Tidak lupa dia berdoa meminta pertolongan Tuhan, “Semoga nanti keputusan majelis hakim yang mengadili perkara ini dituntun Tuhan untuk memberi keadilan dan kemenangan buat kita,” Amin, ucapnya.

Menurutnya, bahwa sidang selanjutnya dengan agenda pemeriksaan saksi-saksi dari pihaknya selaku Penggugat.
Lebih jauh ia menjelaskan, bahwa akibat lahan yang kini masih dalam perkara terkait lahan seluas 120 hektare, dia mengaku bahwa pihaknya warga Sigapiton sudah banyak mengalami cobaan dan tekanan dari kekuasaan, bahkan penderitaan karena beberapa orang harus diproses dan ditahan oleh aparat akibat laporan pihak BPODT kepada pihak yang berwajib, pungkasnya.

Ketika, Dirut BPODT, Jimmy Panjaitan di konfirmasi JPN seputar sidang lapangan yang sudah dilakukan pihak Pengadilan Negeri Balige, belum diperoleh penjelasan pada Sabtu 25/09.
Sementara itu, menanggapi seputar telah dilakukan sidang lapangan oleh pihak Pengadilan Negeri Balige terhadap perkara tanah seluas 120 ha di dusun Sileangleang, Ketua Umum LSM-Dewan Rakyat Pemantau Sengketa (LSM-DERS), Anggiat M Siahaan memberi komentar.

Menurutnya, bahwa dinegeri ini Hukum pertanahan nasional meninggalkan sistem kolonial yang dualistis menjadi suatu sistem yang utuh berdasarkan hukum adat. Hukum pertanahan nasional dalam Undang-Undang Pokok Agraria adalah didasarkan pada hukum adat dan masih mengakui eksitensi masyarakat hukum adat beserta hak ulayatnya sepanjang masih hidup.

Tetapi, pengakuan dan perlindungan tersebut mengalami pelemahan, dengan lahirnya undang-undang sektoral apalagi untuk hak ulayat tersebut tidak secara tegas termuat dalam UUPA dengan merumuskan hak-hak atas tanah yang dapat dijadikan sebagai rujukan hak ulayat tersebut.

Undang Undang menakui Hak ulayat, yang merupakan hak dari masyarakat hukum adat.

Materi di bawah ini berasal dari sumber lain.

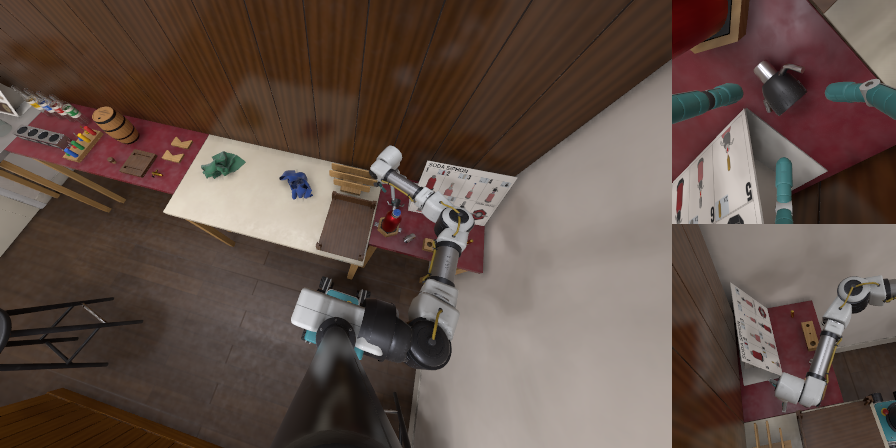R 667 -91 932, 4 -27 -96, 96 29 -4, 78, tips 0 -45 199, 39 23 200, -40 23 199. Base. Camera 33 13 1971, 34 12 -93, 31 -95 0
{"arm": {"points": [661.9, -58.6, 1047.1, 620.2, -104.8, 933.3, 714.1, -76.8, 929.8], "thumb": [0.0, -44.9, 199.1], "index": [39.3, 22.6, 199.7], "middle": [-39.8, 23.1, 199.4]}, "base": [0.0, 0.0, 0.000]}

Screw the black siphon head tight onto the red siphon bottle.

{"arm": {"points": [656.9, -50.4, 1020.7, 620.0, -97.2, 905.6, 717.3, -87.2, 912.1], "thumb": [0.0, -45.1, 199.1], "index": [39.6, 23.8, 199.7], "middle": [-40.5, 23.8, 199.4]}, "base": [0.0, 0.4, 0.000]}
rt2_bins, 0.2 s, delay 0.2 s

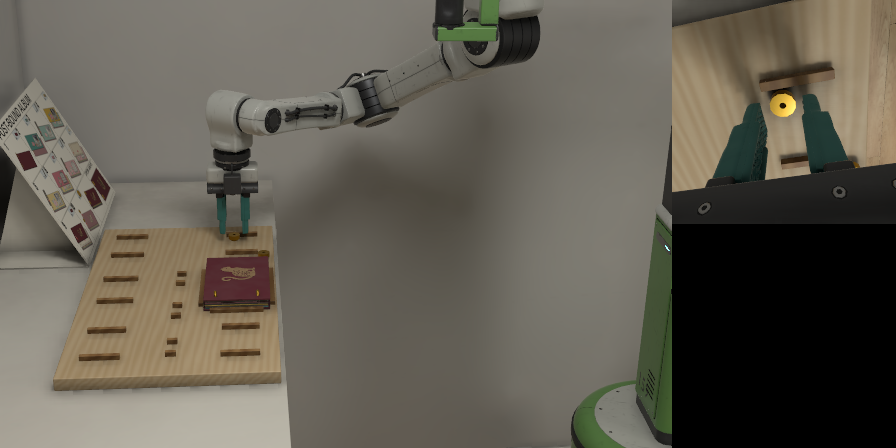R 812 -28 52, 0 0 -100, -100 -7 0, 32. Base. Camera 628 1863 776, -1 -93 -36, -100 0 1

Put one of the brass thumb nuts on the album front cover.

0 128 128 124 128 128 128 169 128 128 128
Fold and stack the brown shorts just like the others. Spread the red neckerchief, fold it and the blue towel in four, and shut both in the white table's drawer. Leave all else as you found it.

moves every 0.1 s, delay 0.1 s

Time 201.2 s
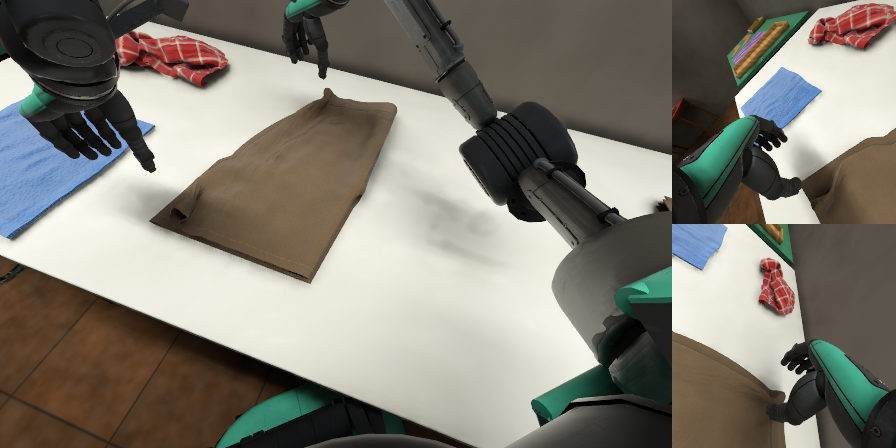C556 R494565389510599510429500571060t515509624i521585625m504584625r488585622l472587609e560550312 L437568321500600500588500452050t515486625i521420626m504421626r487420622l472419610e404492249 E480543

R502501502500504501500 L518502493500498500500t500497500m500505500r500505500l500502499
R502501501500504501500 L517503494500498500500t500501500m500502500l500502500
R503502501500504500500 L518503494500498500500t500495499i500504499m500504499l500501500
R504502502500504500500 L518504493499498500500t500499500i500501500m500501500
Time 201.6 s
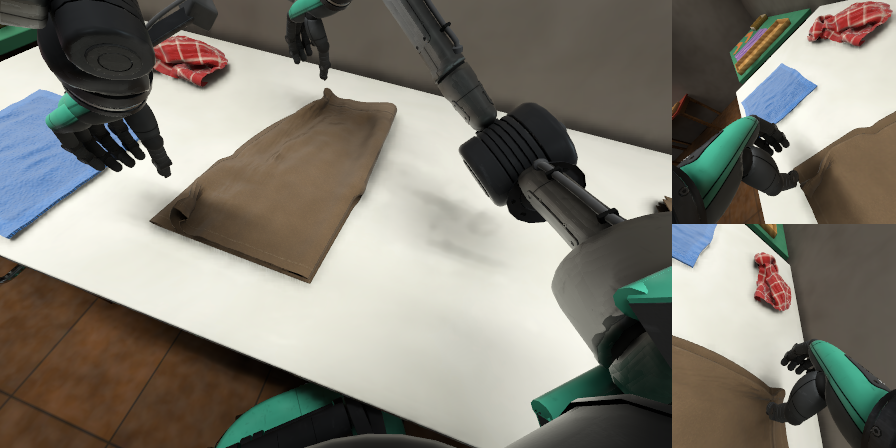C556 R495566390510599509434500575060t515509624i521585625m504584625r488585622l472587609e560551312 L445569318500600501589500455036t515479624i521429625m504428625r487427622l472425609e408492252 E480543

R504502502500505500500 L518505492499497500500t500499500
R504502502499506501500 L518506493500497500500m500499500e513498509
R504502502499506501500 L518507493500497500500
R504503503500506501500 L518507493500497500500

Di satu pihak memiliki aspek kewenangan yang bersifat hukum publik untuk mengatur dan menyelenggarakan peruntukan, dan di lain pihak memiliki aspek hukum keperdataan, yang mengatur hubungan hukum antara anggota masyarakat hukum dengan bumi, air dan ruang angkasa dan antara orang-orang dalam perbuatan, menimbulkan benturan dengan hak menguasaai negara dalam konstitusi.

Pengakuan hak ulayat dalam masyarakat yang berubah diassumsikan akan melemah seiring perubahan zaman, menyebabkan pengakuan dan penegasan hak ulayat tersebut dalam UUD 1945 setelah Perubahan, hampir tidak berarti dilihat dari tujuan kesejahteraan rakyat, karena pemberian hak-hak dan izin menggunakan lahan dengan skala besar kepada korporasi, menyingkirkan hak ulayat masyarakat hukum adat secara tidak adil.

Di tegaskannya, demi keadilan berdasarkan Tuhan Yang Maha Esa, bahwa Hakim perlu mendalami tujuan dari Pasal 2 Ayat (2) Perpres No.49/2016 terkait cakupan Kawasan Pariwisata Danau Toba sebagaimana dimaksud pada ayat (1) termasuk kawasan seluas 500 (Lima ratus) hektare, yang akan diberikan hak pengelolaannya kepada Badan Otorita Danau Toba (BODT) yang digambarkan pada peta sebagaimana tercantum dalam Lampiran yang merupakan bagian tidak terpisahkan dari Peraturan Presiden tersebut.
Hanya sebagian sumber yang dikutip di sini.